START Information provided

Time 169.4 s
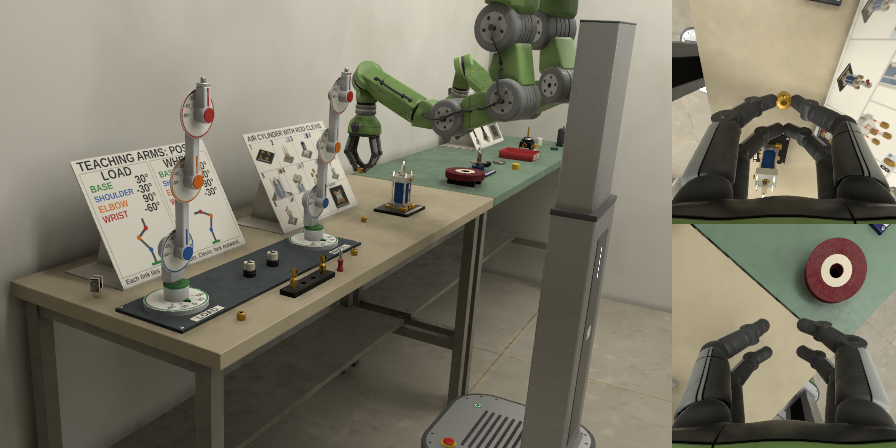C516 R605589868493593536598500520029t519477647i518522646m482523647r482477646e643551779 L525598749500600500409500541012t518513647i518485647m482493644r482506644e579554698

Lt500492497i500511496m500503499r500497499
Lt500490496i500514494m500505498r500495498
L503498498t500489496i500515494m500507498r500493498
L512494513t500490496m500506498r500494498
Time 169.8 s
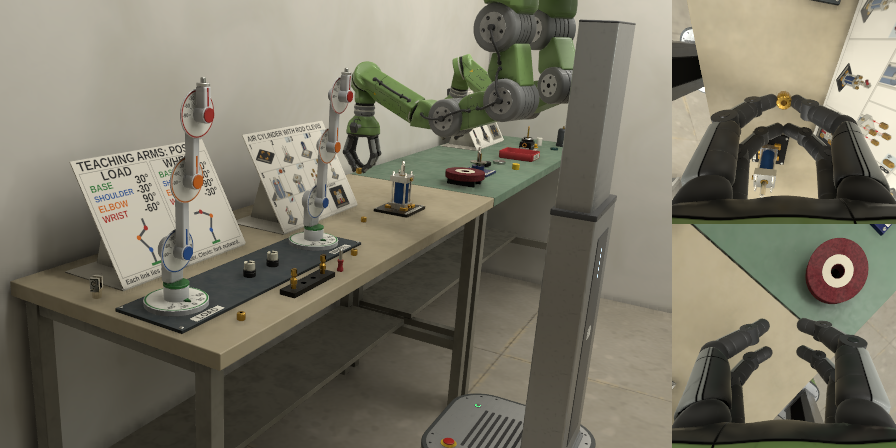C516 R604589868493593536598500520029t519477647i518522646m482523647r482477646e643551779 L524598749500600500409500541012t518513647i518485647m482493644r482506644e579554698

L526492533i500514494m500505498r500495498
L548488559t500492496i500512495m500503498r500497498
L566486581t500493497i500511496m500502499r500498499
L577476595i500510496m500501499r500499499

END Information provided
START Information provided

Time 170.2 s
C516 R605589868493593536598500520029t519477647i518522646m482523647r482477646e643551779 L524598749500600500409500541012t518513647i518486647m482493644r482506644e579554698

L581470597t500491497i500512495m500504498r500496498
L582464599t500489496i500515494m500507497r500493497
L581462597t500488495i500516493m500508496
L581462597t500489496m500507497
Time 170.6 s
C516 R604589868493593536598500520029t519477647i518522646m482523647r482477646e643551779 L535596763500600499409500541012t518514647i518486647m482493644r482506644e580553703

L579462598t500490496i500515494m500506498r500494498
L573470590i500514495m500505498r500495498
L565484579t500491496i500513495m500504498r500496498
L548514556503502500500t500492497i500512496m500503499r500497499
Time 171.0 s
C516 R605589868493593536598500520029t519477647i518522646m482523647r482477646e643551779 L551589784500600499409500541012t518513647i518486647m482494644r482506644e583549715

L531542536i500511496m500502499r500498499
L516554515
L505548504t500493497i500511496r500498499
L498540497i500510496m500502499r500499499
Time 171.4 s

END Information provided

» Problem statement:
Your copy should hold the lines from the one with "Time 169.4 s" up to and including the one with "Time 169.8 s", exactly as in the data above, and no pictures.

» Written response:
Time 169.4 s
C516 R605589868493593536598500520029t519477647i518522646m482523647r482477646e643551779 L525598749500600500409500541012t518513647i518485647m482493644r482506644e579554698

Lt500492497i500511496m500503499r500497499
Lt500490496i500514494m500505498r500495498
L503498498t500489496i500515494m500507498r500493498
L512494513t500490496m500506498r500494498
Time 169.8 s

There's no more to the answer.